Noi ingabbiati in digiuni non scelti, frutto di  prescrizioni necessarie.

Noi figli del globale che al “mostro” ha offerto il  viaggio dall’oriente.

Noi che ora, al mostro, diciamo persino grazie perché, facendo appello al senso di responsabilità e alla coscienza individuale, restiamo in casa e, al tepore del focolare domestico, rafforziamo la nostra geografia degli affetti.
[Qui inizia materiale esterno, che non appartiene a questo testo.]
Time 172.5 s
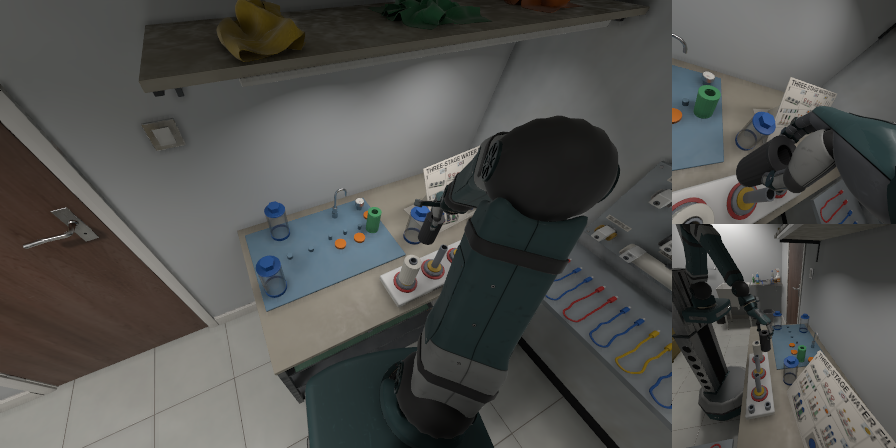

Noi che non cantiamo più nei cori delle chiese, noi che non spingiamo più alle code, e per un caffè, un  aperitivo o una pizza tra amici “misuriamo il metro”.

Noi “gente semplice di  un paese in guerra, che il pericolo modifica e semplifica gli approcci”.

Noi che epidemia, pandemia, contagio ci riportano indietro nel tempo e nella storia, riaccendendo ansie antiche.

Noi che da par nostro, ci sosterremo con clemenza ed efficienza.

Noi che ritorneremo presto a riempire cinema, teatri, aziende e torneremo ad affollare le nostre piazze a festa per ritrovare il gesto automatico di una stretta di mano, l’affetto gioioso e consolatorio di un abbraccio.

Noi che riguarderemo presto con stupore all’azzurro del nostro splendido mare.

Noi che il futuro non sarà più quello di una volta, e della paura di oggi faremo la forza di domani.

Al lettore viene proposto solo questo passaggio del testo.